Make Watson Assistant send messages to your Discord Server

Overview

Make Watson Assistant send messages to your Discord Server

Prerequisites

  1. Sign up for an IBM Cloud account.
  2. Fill in the required information and press the „Create Account“ button.
  3. After you submit your registration, you will receive an e-mail from the IBM Cloud team with details about your account. In this e-mail, you will need to click the link provided to confirm your registration.
  4. Now you should be able to login to your new IBM Cloud account ;-)
  5. Create a Discord account, as well your own Discord server (both are free of charge).

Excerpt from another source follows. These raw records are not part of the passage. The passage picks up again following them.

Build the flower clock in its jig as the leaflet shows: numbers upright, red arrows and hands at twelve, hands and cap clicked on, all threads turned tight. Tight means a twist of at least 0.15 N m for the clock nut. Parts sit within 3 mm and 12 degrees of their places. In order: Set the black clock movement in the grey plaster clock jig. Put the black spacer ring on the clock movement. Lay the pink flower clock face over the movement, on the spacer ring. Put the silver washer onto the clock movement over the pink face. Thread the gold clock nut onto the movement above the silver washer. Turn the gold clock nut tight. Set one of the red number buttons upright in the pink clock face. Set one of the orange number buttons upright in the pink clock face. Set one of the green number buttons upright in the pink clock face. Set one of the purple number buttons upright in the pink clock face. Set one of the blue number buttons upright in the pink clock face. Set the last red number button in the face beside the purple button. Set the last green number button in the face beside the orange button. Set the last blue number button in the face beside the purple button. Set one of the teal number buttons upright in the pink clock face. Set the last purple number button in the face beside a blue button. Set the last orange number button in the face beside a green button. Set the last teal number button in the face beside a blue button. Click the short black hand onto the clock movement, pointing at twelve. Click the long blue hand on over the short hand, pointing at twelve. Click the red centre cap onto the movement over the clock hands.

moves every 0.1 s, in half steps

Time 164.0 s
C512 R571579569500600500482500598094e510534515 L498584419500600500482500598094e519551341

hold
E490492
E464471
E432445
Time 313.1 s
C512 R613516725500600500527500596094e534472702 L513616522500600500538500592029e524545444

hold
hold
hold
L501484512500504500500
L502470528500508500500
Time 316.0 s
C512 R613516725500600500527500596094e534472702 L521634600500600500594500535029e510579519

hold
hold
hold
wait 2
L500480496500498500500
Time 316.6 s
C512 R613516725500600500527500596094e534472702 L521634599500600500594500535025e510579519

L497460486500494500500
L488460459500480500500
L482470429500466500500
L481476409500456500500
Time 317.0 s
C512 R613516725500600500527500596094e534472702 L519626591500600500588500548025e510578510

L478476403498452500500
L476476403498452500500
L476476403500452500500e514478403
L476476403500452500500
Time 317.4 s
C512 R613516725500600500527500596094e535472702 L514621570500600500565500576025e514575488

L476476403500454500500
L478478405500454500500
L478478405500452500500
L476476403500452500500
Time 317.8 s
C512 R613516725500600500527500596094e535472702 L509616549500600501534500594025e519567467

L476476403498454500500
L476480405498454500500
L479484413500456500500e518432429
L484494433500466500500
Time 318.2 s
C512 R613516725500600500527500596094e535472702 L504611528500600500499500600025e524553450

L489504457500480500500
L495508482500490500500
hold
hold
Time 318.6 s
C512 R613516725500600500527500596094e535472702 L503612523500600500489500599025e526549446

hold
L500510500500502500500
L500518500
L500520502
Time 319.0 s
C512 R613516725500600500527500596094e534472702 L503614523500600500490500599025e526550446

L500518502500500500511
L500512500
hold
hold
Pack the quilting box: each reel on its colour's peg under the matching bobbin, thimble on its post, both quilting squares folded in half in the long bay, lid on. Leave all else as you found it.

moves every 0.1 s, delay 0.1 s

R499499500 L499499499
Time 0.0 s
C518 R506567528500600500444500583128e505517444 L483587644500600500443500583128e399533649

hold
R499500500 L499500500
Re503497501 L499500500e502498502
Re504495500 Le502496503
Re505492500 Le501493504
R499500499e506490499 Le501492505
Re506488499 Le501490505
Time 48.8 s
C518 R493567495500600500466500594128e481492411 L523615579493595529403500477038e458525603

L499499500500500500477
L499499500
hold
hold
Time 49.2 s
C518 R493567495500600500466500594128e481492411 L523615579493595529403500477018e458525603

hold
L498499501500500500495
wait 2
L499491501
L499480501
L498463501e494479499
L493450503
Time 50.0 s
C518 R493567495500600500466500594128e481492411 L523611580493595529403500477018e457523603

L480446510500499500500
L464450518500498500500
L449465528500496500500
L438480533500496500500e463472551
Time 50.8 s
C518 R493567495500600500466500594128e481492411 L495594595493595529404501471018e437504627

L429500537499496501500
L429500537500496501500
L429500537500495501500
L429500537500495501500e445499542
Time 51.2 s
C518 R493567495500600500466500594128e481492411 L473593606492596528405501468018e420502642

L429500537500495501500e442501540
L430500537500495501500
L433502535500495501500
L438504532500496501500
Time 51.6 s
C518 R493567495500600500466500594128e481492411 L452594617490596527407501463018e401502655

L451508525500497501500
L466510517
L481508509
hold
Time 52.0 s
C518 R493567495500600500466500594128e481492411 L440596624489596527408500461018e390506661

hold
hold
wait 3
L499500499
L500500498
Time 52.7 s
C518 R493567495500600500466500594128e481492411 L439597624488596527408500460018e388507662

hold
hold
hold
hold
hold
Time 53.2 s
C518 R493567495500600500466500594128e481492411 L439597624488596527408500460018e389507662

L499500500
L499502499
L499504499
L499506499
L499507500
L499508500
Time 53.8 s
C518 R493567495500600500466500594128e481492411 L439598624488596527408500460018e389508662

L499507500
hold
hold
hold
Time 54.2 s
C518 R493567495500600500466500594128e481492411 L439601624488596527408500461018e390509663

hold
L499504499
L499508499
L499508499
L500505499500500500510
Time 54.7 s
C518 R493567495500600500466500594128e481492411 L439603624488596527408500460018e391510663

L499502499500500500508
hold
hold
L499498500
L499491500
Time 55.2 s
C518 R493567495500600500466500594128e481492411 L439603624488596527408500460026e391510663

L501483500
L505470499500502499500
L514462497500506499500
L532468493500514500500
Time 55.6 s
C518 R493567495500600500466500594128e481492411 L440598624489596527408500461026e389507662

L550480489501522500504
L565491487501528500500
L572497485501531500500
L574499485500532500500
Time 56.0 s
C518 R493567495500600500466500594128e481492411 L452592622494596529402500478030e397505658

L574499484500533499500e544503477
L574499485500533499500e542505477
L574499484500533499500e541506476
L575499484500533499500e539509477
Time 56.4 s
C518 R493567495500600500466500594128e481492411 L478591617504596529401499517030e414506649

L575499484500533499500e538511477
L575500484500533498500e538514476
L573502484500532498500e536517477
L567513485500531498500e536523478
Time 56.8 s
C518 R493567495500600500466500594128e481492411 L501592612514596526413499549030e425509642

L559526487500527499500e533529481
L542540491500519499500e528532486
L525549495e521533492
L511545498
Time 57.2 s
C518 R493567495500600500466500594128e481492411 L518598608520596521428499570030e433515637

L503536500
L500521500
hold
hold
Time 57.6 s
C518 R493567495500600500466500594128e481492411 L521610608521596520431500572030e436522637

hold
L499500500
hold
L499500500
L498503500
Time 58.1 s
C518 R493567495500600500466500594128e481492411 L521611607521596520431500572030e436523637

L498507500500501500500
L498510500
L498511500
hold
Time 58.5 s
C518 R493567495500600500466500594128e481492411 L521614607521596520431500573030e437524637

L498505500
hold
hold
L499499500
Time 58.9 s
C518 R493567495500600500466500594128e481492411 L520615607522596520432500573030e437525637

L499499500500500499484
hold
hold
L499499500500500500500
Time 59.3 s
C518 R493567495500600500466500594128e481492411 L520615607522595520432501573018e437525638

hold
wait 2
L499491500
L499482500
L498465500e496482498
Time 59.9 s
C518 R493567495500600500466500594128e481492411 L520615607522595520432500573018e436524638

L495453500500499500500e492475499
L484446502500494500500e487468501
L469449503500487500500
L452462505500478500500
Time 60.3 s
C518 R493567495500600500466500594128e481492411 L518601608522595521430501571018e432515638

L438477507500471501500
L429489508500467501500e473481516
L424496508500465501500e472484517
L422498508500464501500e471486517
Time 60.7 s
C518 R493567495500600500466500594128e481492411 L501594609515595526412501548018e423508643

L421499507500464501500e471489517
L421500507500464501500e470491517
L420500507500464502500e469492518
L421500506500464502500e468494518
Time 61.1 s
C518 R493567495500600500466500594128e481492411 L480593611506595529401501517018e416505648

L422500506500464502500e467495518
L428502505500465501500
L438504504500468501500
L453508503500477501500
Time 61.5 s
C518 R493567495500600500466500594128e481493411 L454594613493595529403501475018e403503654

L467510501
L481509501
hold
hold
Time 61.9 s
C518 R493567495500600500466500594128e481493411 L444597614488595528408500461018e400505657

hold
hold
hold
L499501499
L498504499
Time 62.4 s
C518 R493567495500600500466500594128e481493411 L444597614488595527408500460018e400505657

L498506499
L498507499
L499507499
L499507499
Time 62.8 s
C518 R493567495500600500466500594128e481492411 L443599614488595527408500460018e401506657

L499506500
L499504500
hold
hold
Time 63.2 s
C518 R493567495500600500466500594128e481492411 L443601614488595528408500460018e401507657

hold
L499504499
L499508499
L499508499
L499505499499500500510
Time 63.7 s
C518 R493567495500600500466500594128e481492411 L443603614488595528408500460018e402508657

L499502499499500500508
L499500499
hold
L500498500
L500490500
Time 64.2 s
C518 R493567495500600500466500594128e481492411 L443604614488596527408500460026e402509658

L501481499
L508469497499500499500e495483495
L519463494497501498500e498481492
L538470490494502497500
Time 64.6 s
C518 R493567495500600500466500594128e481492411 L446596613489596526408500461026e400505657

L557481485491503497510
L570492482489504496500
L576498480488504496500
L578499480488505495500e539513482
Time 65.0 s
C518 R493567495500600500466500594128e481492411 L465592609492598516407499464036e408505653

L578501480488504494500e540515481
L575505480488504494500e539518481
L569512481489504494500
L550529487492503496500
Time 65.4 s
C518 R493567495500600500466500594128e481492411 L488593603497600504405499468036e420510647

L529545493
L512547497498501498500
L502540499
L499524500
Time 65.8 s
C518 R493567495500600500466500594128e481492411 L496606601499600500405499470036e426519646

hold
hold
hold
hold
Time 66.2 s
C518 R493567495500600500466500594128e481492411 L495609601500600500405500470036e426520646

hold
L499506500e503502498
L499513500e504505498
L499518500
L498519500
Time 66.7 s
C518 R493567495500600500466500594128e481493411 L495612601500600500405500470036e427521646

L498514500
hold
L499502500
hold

Activate Webhooks in Discord

We want to enable webhooks in our Discord server's settings, which will be used by Watson Assistant to send messages.

  1. Go to your server's settings
  2. Navigate to Integrations
  3. Create a new Webhook, and copy its URL

Note: Discord does not require any additional Authentification, which means that anyone who has the URL can use the Webhook. Ensure that only you, and people you trust have access to it.

Set up your cloud function

Create cloud function

We want to set up a cloud function, which Watson Assistant will be able to access. To do that, you need to go to your IBM Cloud Dashboard, and select Functions.

Alternatively you can click here to access the IBM Cloud functions.

Now you can create a new Action. Give it a sensible name, select python as your runtime, and click create.

Create Cloud Function Action

Paste in the code that can be found here, change the value of discordurl to your URL, and save your changes.

Test cloud function

If you want to test it, you can click on Invoke with parameter, paste in the input below, click apply, and press Invoke.

{
    "content" : "this is a test message sent by your cloud function"
}

If the message was sent successfully, the result should look like this.

Enable as Web Action

Now we need to create an endpoint, which will be used by Watson Assistant to invoce your function.

On the left side, click Endpoints and check the box called Enable as Web Action. Press save, and copy the URL.

Set up your Assistant

Set up Watson Assistant

Go back to your Dashboard, and type Watson Assistant into the search bar. If you already have a Watson Assistant service you can use it, otherwise you can create a free lite version either by clicking Watson Assistant under the Catalog Results Section or following this link.

Create your own Skill

Afterwards launch your Watson Assistant Service, and look for Skills on the left.

If you can't find it, click on the profile icon in the upper right corner, and click Switch to classic experience.

Create a new skill, select Dialog skill and click next. Select Upload skill and provide the skill-Connect-to-Discord.json file.

Enable Webhooks

Before you can test your assistant, you need to provide the cloud funtion's URL.

Click on Options->Webhooks, paste in the URL, and ADD A .json AT THE END.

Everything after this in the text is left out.